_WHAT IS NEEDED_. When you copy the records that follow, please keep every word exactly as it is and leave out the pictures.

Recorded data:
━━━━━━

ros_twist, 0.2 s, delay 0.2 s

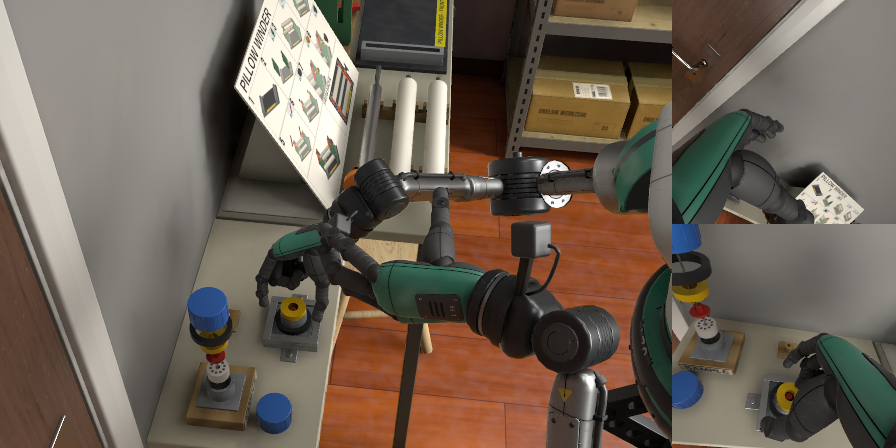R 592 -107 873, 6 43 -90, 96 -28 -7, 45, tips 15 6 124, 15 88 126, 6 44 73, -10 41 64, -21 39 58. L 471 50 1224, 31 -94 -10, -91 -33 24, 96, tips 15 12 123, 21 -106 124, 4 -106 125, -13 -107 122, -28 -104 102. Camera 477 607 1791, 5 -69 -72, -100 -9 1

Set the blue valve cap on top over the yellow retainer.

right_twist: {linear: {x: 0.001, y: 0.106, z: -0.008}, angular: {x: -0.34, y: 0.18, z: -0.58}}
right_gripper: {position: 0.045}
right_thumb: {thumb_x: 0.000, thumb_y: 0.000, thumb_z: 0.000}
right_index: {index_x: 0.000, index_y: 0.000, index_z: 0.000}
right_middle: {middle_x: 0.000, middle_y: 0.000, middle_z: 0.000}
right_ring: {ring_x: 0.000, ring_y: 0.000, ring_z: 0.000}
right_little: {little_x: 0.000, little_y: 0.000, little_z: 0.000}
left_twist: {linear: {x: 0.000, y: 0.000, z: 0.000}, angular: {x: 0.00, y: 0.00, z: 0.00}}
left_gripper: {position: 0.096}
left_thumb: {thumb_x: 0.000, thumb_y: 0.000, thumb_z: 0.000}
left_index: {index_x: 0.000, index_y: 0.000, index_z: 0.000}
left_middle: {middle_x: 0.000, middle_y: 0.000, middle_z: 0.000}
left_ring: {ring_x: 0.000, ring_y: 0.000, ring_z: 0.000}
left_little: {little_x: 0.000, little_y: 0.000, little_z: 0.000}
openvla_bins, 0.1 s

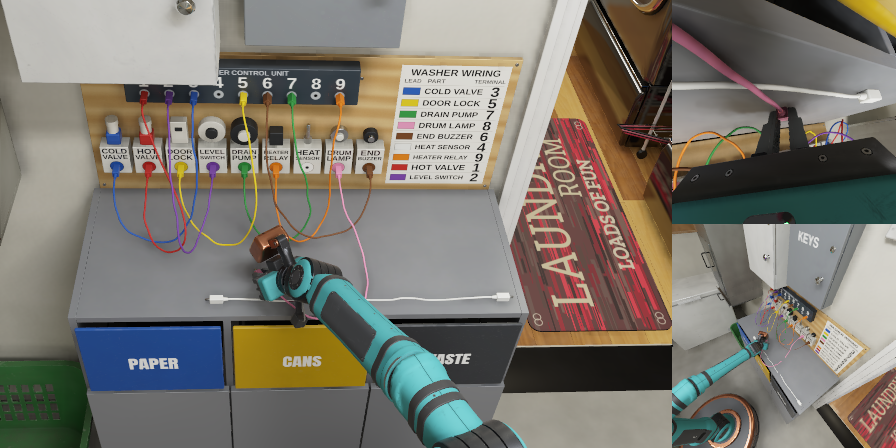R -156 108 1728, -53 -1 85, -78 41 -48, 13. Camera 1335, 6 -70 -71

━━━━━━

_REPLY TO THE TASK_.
ros_twist, 0.2 s, delay 0.2 s

R 592 -107 873, 6 43 -90, 96 -28 -7, 45, tips 15 6 124, 15 88 126, 6 44 73, -10 41 64, -21 39 58. L 471 50 1224, 31 -94 -10, -91 -33 24, 96, tips 15 12 123, 21 -106 124, 4 -106 125, -13 -107 122, -28 -104 102. Camera 477 607 1791, 5 -69 -72, -100 -9 1

Set the blue valve cap on top over the yellow retainer.

right_twist: {linear: {x: 0.001, y: 0.106, z: -0.008}, angular: {x: -0.34, y: 0.18, z: -0.58}}
right_gripper: {position: 0.045}
right_thumb: {thumb_x: 0.000, thumb_y: 0.000, thumb_z: 0.000}
right_index: {index_x: 0.000, index_y: 0.000, index_z: 0.000}
right_middle: {middle_x: 0.000, middle_y: 0.000, middle_z: 0.000}
right_ring: {ring_x: 0.000, ring_y: 0.000, ring_z: 0.000}
right_little: {little_x: 0.000, little_y: 0.000, little_z: 0.000}
left_twist: {linear: {x: 0.000, y: 0.000, z: 0.000}, angular: {x: 0.00, y: 0.00, z: 0.00}}
left_gripper: {position: 0.096}
left_thumb: {thumb_x: 0.000, thumb_y: 0.000, thumb_z: 0.000}
left_index: {index_x: 0.000, index_y: 0.000, index_z: 0.000}
left_middle: {middle_x: 0.000, middle_y: 0.000, middle_z: 0.000}
left_ring: {ring_x: 0.000, ring_y: 0.000, ring_z: 0.000}
left_little: {little_x: 0.000, little_y: 0.000, little_z: 0.000}
openvla_bins, 0.1 s

R -156 108 1728, -53 -1 85, -78 41 -48, 13. Camera 1335, 6 -70 -71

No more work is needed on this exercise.